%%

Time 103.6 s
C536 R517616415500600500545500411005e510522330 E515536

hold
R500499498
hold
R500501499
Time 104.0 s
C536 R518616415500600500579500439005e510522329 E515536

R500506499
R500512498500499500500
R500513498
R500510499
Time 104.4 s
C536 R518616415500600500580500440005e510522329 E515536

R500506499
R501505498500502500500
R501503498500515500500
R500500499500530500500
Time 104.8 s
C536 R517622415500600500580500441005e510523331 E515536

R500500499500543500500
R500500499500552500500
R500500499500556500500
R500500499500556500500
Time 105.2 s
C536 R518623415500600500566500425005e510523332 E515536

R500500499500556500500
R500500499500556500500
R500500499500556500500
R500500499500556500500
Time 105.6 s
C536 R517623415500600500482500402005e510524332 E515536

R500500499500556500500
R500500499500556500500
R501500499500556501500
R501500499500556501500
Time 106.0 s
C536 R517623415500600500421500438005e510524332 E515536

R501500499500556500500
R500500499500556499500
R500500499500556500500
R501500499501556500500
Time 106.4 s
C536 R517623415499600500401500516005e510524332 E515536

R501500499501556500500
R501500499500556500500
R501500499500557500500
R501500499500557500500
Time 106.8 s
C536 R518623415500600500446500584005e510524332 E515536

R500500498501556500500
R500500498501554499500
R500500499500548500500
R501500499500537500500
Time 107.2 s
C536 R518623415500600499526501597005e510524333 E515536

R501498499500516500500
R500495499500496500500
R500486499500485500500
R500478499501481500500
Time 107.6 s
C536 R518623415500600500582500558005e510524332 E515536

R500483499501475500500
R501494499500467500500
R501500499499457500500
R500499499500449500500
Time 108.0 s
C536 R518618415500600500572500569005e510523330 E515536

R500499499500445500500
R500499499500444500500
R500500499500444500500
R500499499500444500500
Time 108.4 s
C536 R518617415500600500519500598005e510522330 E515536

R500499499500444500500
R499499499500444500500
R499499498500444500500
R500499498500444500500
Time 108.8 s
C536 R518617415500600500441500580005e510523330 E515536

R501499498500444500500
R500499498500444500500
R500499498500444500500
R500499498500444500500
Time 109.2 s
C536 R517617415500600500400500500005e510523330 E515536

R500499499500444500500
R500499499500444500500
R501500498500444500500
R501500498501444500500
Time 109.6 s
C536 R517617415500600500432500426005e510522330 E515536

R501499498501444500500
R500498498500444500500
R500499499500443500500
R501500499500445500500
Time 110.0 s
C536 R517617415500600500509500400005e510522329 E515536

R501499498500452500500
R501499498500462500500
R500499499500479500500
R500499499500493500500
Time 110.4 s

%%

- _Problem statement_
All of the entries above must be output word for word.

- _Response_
Time 103.6 s
C536 R517616415500600500545500411005e510522330 E515536

hold
R500499498
hold
R500501499
Time 104.0 s
C536 R518616415500600500579500439005e510522329 E515536

R500506499
R500512498500499500500
R500513498
R500510499
Time 104.4 s
C536 R518616415500600500580500440005e510522329 E515536

R500506499
R501505498500502500500
R501503498500515500500
R500500499500530500500
Time 104.8 s
C536 R517622415500600500580500441005e510523331 E515536

R500500499500543500500
R500500499500552500500
R500500499500556500500
R500500499500556500500
Time 105.2 s
C536 R518623415500600500566500425005e510523332 E515536

R500500499500556500500
R500500499500556500500
R500500499500556500500
R500500499500556500500
Time 105.6 s
C536 R517623415500600500482500402005e510524332 E515536

R500500499500556500500
R500500499500556500500
R501500499500556501500
R501500499500556501500
Time 106.0 s
C536 R517623415500600500421500438005e510524332 E515536

R501500499500556500500
R500500499500556499500
R500500499500556500500
R501500499501556500500
Time 106.4 s
C536 R517623415499600500401500516005e510524332 E515536

R501500499501556500500
R501500499500556500500
R501500499500557500500
R501500499500557500500
Time 106.8 s
C536 R518623415500600500446500584005e510524332 E515536

R500500498501556500500
R500500498501554499500
R500500499500548500500
R501500499500537500500
Time 107.2 s
C536 R518623415500600499526501597005e510524333 E515536

R501498499500516500500
R500495499500496500500
R500486499500485500500
R500478499501481500500
Time 107.6 s
C536 R518623415500600500582500558005e510524332 E515536

R500483499501475500500
R501494499500467500500
R501500499499457500500
R500499499500449500500
Time 108.0 s
C536 R518618415500600500572500569005e510523330 E515536

R500499499500445500500
R500499499500444500500
R500500499500444500500
R500499499500444500500
Time 108.4 s
C536 R518617415500600500519500598005e510522330 E515536

R500499499500444500500
R499499499500444500500
R499499498500444500500
R500499498500444500500
Time 108.8 s
C536 R518617415500600500441500580005e510523330 E515536

R501499498500444500500
R500499498500444500500
R500499498500444500500
R500499498500444500500
Time 109.2 s
C536 R517617415500600500400500500005e510523330 E515536

R500499499500444500500
R500499499500444500500
R501500498500444500500
R501500498501444500500
Time 109.6 s
C536 R517617415500600500432500426005e510522330 E515536

R501499498501444500500
R500498498500444500500
R500499499500443500500
R501500499500445500500
Time 110.0 s
C536 R517617415500600500509500400005e510522329 E515536

R501499498500452500500
R501499498500462500500
R500499499500479500500
R500499499500493500500
Time 110.4 s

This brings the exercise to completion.